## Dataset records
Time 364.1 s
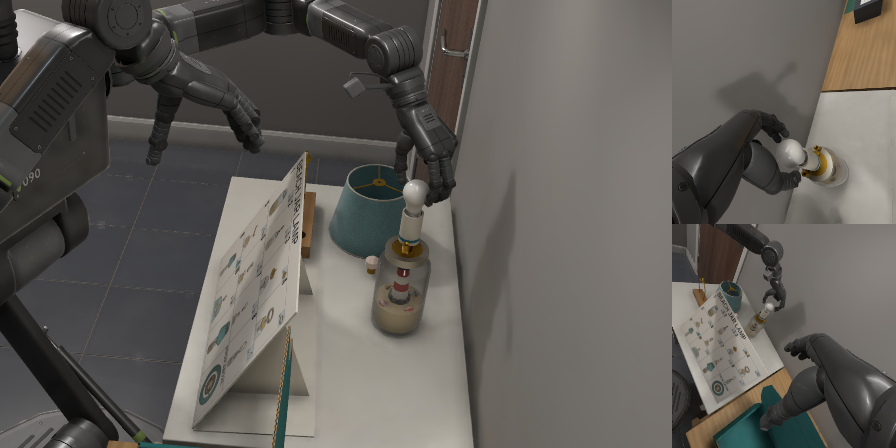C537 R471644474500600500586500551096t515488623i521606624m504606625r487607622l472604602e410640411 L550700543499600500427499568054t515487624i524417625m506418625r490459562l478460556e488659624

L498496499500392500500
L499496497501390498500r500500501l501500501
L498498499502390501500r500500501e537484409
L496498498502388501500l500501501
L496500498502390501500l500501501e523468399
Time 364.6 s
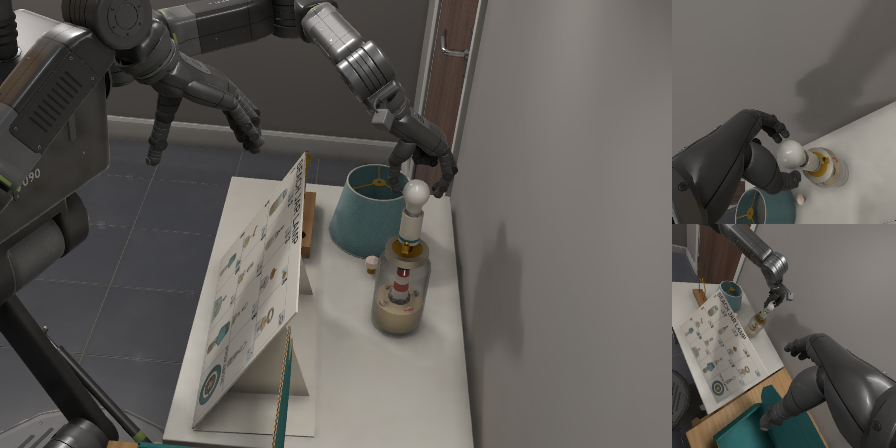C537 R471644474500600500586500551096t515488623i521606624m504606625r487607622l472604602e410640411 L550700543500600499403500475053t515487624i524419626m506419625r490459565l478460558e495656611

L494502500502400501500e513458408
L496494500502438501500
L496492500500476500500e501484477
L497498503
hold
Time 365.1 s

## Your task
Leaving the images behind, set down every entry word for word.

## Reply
Time 364.1 s
C537 R471644474500600500586500551096t515488623i521606624m504606625r487607622l472604602e410640411 L550700543499600500427499568054t515487624i524417625m506418625r490459562l478460556e488659624

L498496499500392500500
L499496497501390498500r500500501l501500501
L498498499502390501500r500500501e537484409
L496498498502388501500l500501501
L496500498502390501500l500501501e523468399
Time 364.6 s
C537 R471644474500600500586500551096t515488623i521606624m504606625r487607622l472604602e410640411 L550700543500600499403500475053t515487624i524419626m506419625r490459565l478460558e495656611

L494502500502400501500e513458408
L496494500502438501500
L496492500500476500500e501484477
L497498503
hold
Time 365.1 s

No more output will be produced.